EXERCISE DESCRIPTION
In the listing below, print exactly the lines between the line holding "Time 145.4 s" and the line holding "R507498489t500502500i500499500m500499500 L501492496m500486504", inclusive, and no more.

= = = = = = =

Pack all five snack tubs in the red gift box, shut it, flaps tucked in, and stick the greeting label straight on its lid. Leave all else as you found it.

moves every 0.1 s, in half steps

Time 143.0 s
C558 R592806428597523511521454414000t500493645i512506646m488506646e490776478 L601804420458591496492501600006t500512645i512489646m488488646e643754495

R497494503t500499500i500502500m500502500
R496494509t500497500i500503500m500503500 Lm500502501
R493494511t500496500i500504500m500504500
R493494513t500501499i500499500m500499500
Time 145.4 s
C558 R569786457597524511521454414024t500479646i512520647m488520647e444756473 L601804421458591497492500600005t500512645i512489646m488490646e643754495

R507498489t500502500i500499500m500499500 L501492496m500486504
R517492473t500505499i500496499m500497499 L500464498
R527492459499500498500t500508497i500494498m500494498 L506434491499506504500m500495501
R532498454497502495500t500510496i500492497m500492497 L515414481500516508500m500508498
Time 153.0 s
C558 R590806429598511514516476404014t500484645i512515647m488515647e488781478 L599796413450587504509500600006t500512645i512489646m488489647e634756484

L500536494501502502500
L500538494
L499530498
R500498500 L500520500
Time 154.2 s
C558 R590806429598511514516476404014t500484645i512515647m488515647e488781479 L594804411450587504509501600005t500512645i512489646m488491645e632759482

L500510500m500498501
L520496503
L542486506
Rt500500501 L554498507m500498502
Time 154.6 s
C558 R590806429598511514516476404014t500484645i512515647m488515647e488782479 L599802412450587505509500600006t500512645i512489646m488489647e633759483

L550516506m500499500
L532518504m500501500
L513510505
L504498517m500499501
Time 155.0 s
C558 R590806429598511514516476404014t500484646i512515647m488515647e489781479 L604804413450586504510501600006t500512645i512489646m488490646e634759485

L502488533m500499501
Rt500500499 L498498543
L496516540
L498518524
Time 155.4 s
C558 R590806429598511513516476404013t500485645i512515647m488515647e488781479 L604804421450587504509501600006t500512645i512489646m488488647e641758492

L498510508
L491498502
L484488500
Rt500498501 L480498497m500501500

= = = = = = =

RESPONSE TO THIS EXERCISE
Time 145.4 s
C558 R569786457597524511521454414024t500479646i512520647m488520647e444756473 L601804421458591497492500600005t500512645i512489646m488490646e643754495

R507498489t500502500i500499500m500499500 L501492496m500486504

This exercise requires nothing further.